Semi-automated data extraction workbench for environmental health

2020 Abstracts

Howard B¹, Maharana A¹, Tandon A¹, Albert T¹, Phillips J¹, Taylor M², Thayer K², Shah R¹

¹Sciome LLC

²Environmental Protection Agency

Background:

Systematic review, already a cornerstone of evidence-based medicine, has begun to gain significant popularity in several related disciplines including environmental health and evidence-based toxicology. A critical, time-consuming process that occurs during systematic review is the extraction of relevant qualitative and quantitative raw data from the text of scientific documents. The specific data extracted differs among disciplines, but within a given domain, certain data points are extracted repeatedly for each review that is conducted.

Methods:

We have recently developed a semi-automated data extraction workbench for use in this context. Our research has focused on three specific goals. First, we are using deep learning to build novel data extraction components for items of interest within the domain of environmental health. Second, we have created web-based software specifically designed for extraction in the context of systematic review. Finally, we have introduced new protocols to standardize the inputs and outputs for data extraction software components.

Results:

A beta version, currently under evaluation at EPA, includes more than 30 novel data extraction components relevant to environmental toxicology. Performance varies widely among data types with some tasks inherently more difficult than others.
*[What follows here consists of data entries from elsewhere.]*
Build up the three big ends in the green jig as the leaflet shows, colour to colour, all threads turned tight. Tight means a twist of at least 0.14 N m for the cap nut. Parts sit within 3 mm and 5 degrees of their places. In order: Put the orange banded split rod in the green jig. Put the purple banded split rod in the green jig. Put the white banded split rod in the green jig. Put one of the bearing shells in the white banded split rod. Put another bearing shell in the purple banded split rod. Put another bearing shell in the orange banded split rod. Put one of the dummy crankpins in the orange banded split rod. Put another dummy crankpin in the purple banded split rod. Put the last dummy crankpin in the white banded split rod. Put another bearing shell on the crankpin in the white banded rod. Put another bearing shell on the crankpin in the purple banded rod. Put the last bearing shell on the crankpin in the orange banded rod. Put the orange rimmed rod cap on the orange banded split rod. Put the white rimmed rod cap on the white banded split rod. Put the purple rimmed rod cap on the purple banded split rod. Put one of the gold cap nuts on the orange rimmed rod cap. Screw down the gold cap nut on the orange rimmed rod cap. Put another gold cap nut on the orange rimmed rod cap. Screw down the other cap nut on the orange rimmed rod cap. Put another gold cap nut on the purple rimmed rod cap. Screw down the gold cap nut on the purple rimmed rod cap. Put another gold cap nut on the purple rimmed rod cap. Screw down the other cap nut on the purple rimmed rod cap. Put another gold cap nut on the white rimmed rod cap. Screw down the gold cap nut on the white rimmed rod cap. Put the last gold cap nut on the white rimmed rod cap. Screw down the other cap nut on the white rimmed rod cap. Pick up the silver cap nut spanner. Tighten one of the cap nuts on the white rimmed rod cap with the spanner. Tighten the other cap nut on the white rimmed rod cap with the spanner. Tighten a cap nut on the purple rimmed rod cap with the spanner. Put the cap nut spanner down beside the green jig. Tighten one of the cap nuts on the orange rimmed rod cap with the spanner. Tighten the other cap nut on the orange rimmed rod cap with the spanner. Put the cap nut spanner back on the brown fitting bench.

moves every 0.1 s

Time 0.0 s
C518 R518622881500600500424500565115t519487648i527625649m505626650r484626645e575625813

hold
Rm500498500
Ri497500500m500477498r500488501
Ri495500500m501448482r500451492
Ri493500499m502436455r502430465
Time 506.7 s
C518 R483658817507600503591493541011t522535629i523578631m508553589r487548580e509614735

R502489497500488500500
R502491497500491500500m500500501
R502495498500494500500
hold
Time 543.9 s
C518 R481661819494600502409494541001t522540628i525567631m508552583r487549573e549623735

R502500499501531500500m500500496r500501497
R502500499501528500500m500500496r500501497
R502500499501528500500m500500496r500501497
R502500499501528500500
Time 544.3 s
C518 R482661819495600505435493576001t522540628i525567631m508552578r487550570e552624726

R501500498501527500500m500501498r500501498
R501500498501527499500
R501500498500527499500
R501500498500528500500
For certain simple data items, like sex of the experimental animal, we achieve F-scores in excess of 95%; for more difficult entities, we were still often able to achieve an F-score of 65% or more, given sufficient training data. Importantly, the design of our workbench makes it easy to include extraction components developed by other research groups. The workbench currently includes several such components, with new ones added regularly.

Conclusions:

Because accurate data extraction is a challenging problem, and given that current methods rarely achieve 100% accuracy, we are integrating our methods into a “human-in-the-loop” system that combines machine and human intelligence in a manner that is superior to using either in isolation. The system will: highlight extracted terms in a pdf; automatically populate forms with extracted data; allow humans to intervene and correct the results; and learn from the corrections to continually update the model. The resulting system will make systematic reviews both more efficient to produce and less expensive to maintain, greatly accelerating the process by which scientific consensus is obtained in a variety of health-related disciplines.

Patient or healthcare consumer involvement: The resulting system will make systematic reviews both more efficient to produce and less expensive to maintain, greatly accelerating the process by which scientific consensus is obtained in a variety of health-related disciplines.